I am new to Docker containers and still in the learning phase. I am trying to test the below code in my Kubernetes free account.
apiVersion: v1
kind: Pod
metadata:
name: two-containers
spec:
restartPolicy: Never
volumes:
- name: shared-data
emptyDir: {}
containers:
- name: nginx-container
image: nginx
volumeMounts:
- name: shared-data
mountPath: /usr/share/nginx/html
- name: debian-container
image: debian
volumeMounts:
- name: shared-data
mountPath: /pod-data
command: ["/bin/sh"]
args: ["-c", "echo Hello from the debian container > /pod-data/index.html"]
this part is working fine.
However when I run the Debian container it terminates immediately after writing /pod-data/index.html
to shared volume path, and I cannot figure out why this is happening.
Has anyone come across this scenario before, who has a possible solution.
Because it executes command specified and then finishes.

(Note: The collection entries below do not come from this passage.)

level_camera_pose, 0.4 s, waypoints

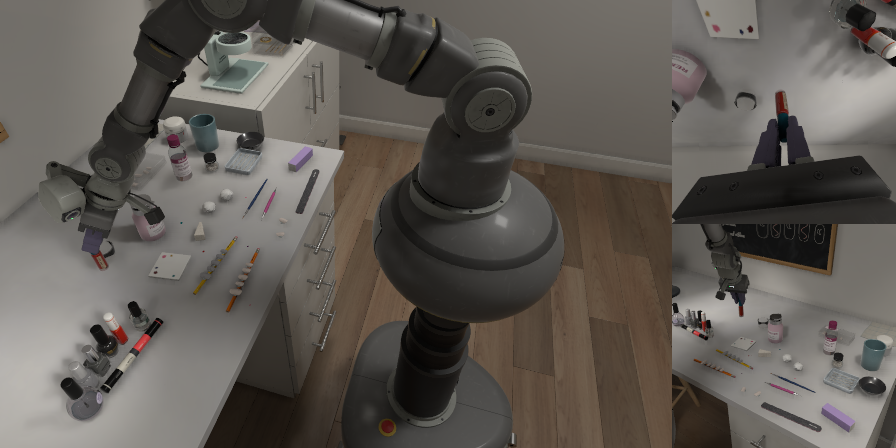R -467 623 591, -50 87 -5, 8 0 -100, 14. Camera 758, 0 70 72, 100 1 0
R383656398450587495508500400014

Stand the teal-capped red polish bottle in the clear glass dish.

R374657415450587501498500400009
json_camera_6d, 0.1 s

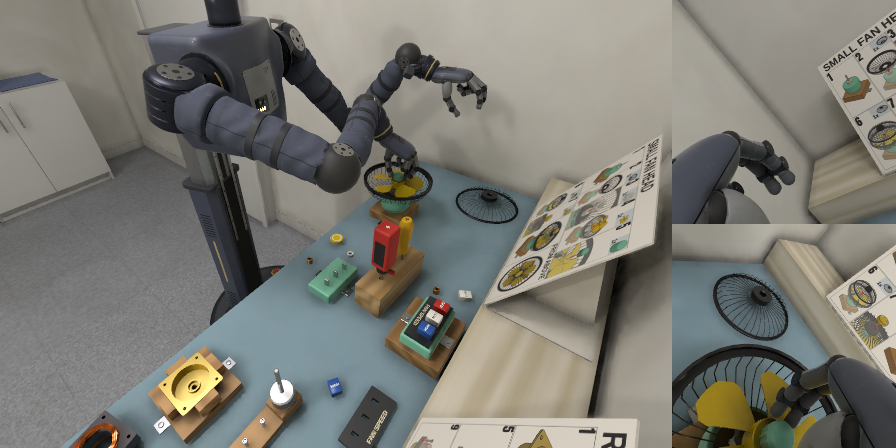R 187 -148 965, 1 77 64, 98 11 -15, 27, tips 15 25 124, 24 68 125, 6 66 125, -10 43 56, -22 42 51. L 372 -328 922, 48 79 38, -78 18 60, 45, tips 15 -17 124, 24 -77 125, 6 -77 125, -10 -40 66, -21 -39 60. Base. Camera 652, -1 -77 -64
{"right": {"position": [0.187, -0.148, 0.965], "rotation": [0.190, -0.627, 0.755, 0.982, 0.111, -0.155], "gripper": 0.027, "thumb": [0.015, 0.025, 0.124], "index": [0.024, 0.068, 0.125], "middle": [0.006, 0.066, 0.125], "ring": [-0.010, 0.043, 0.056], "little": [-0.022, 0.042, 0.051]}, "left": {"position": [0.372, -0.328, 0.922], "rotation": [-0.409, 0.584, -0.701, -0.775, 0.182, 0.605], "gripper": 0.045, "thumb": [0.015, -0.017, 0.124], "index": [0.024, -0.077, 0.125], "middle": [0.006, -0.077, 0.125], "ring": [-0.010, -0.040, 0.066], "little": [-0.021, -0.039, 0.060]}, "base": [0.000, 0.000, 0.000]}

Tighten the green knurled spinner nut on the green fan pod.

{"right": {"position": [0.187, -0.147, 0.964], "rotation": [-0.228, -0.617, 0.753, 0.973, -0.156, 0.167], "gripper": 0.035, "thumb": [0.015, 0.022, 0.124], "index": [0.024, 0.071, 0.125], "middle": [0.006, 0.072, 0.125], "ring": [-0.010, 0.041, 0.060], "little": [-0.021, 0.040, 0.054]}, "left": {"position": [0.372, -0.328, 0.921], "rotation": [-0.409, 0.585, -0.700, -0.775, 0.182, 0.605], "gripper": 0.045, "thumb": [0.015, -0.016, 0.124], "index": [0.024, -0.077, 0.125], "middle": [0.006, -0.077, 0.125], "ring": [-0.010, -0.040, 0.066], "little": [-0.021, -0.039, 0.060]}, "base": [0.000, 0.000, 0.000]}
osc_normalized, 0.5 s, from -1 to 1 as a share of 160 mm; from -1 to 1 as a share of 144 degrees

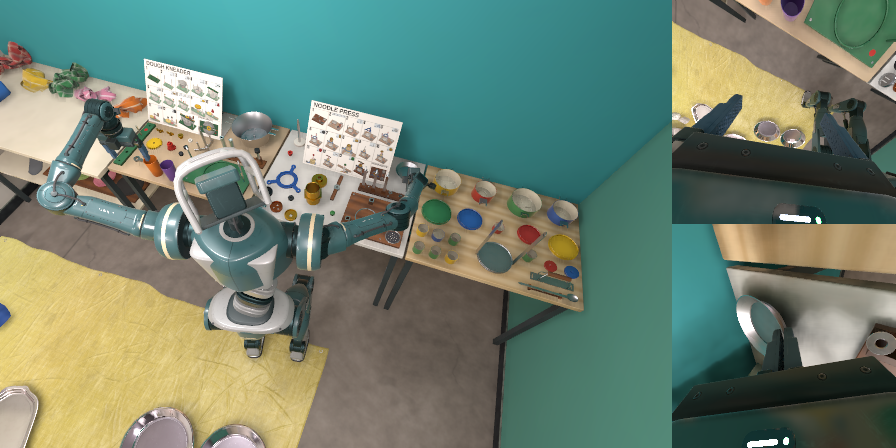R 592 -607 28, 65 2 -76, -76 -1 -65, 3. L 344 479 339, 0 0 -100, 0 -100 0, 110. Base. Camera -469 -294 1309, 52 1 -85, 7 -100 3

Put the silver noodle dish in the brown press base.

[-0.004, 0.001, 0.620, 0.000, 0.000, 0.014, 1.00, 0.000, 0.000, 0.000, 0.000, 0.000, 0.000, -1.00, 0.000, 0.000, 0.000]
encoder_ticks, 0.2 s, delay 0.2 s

Script is finished, there is nothing more to do, so pod is terminated. Pods and Docker containers are supposed to be long running processes. If you need to run script that runs and then completes - you should consider using Jobs.
command: ["/bin/sh"]
args: ["-c", "echo Hello from the debian container > /pod-data/index.html"]
if you look at the debian container, you see that it is writing 'Hello from the debian container' to /pod-data/index.html.
the process is complete and there is nothing more to be done. hence the container gets terminated.
On the other hand, the nginx container runs a daemon process that runs all the time serving the web content to end users and hence it would continue to run.